So, for every directory you backup this way usually you'll get this files:

If the first day of a month happens to be a sunday, physically there will be one file less: in this special case (which is not that seldom) the months backup is hard-linked with the sunday file, this way preserving processing time and disc space (instead of creating two separate files for month and sunday with identical contents).

Incremental, by the way, is not meant on a true day-by-day base here, but relative to the last full backup (i.e. last sunday or first of month, whichever was later). While this may use a little more disc space it has the benefit that in case of a disaster (und thus the need for restoring your data) you'd only need at most two files: the last full and the last incremental backup. Presuming your machine crashes on friday you'd have to restore the sunday (full backup) and the thursday (incremental backup), in that order. You would not need the monday/tuesday/wednesday files. If your machine crashed on monday, however, you'd only have to deal with the sunday (full) backup.

The following sections discuss in more detail the handling of the created backup archives, the naming conventions and the various optional commandline switches and how they change the normal behaviour of this script as outlined before.

[up to Table of Contents]

Archive Files

Let's assume you're called Jane (at least as far as the computer-world is concerned), your hostname is Castle.do.main and you're going to backup your personal home directory which happens to be /home/users/jane. The destination of the backupfile is a directory exported by some other host within your LAN. I won't get into detail here how to (auto)mount such a remote directory, it's enough to say that Miss Ruth kindly provided a sym-link into your home as ~jane/backup/. Further assuming this script is reachable through your PATH setting, you'd call it in your personal crontab file like:

    30 3 * * * incBackup -b ~/backup -d ~

This runs the script at half past three every morning, over the year producing the following files:

    /home/users/jane/backup/Castle.home.users.jane-d1.tar.gz
    /home/users/jane/backup/Castle.home.users.jane-d2.tar.gz
    /home/users/jane/backup/Castle.home.users.jane-d3.tar.gz
    /home/users/jane/backup/Castle.home.users.jane-d4.tar.gz
    /home/users/jane/backup/Castle.home.users.jane-d5.tar.gz
    /home/users/jane/backup/Castle.home.users.jane-d6.tar.gz
    /home/users/jane/backup/Castle.home.users.jane-w00.tar.gz
    /home/users/jane/backup/Castle.home.users.jane-m011.tar.gz
    /home/users/jane/backup/Castle.home.users.jane-m021.tar.gz
    /home/users/jane/backup/Castle.home.users.jane-m031.tar.gz
    /home/users/jane/backup/Castle.home.users.jane-m041.tar.gz
    /home/users/jane/backup/Castle.home.users.jane-m051.tar.gz
    /home/users/jane/backup/Castle.home.users.jane-m061.tar.gz
    /home/users/jane/backup/Castle.home.users.jane-m071.tar.gz
    /home/users/jane/backup/Castle.home.users.jane-m081.tar.gz
    /home/users/jane/backup/Castle.home.users.jane-m091.tar.gz
    /home/users/jane/backup/Castle.home.users.jane-m101.tar.gz
    /home/users/jane/backup/Castle.home.users.jane-m111.tar.gz
    /home/users/jane/backup/Castle.home.users.jane-m121.tar.gz

In case that seems to much for your servers disc (or Miss Ruth) to handle and you know what you're doing, you may use the --shortmonth commandline switch (see below) which leaves the month number out, causing each monthly full backup (on the respective first of month) to overwrite the one of the month before. While saving the disc space of 11 full backups, you won't be able to recover lost data if you'd notice the missings only after a months change (since the current months full backup wouldn't contain them anymore). Another option for you could be the --trueincremental switch (see the section Commandline Options below).
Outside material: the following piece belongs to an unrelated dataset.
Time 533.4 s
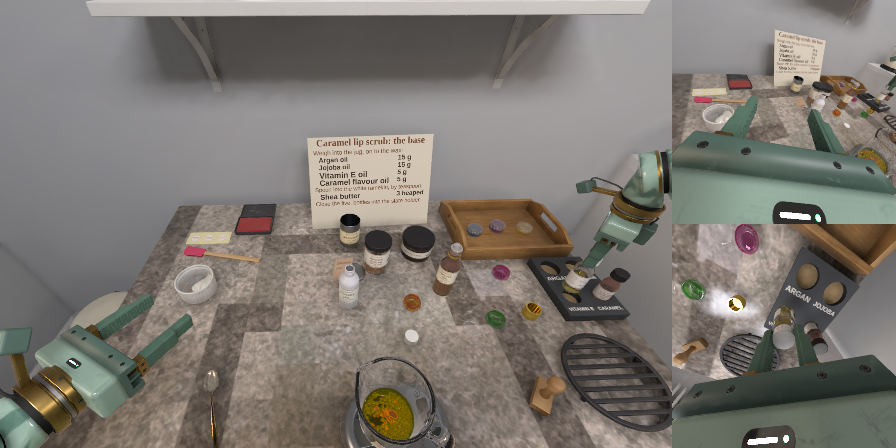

As can be seen above, the full path/filenames of the backup archives show a consistent pattern: /backupdir/hostname.saveddir-WD.tar.gz where W (when) stands for either m (a monthly full backup), w (a weekly/sunday full backup) or d (a daily incremental backup) and D (day) stands for either 00 (weekly), 1-6 (daily) or MMD (monthly) with MM indicating the month and D the day-of month. The hostname, as you see, is used in its short form since a FQDN would only make the filenames much longer without any benefit; and storing the backups from hosts of different domains in one and the same server directory would be a very bad idea anyway. – So it shouldn't be too difficult to figure out the meaning/relevance of a given file in your backup-directory.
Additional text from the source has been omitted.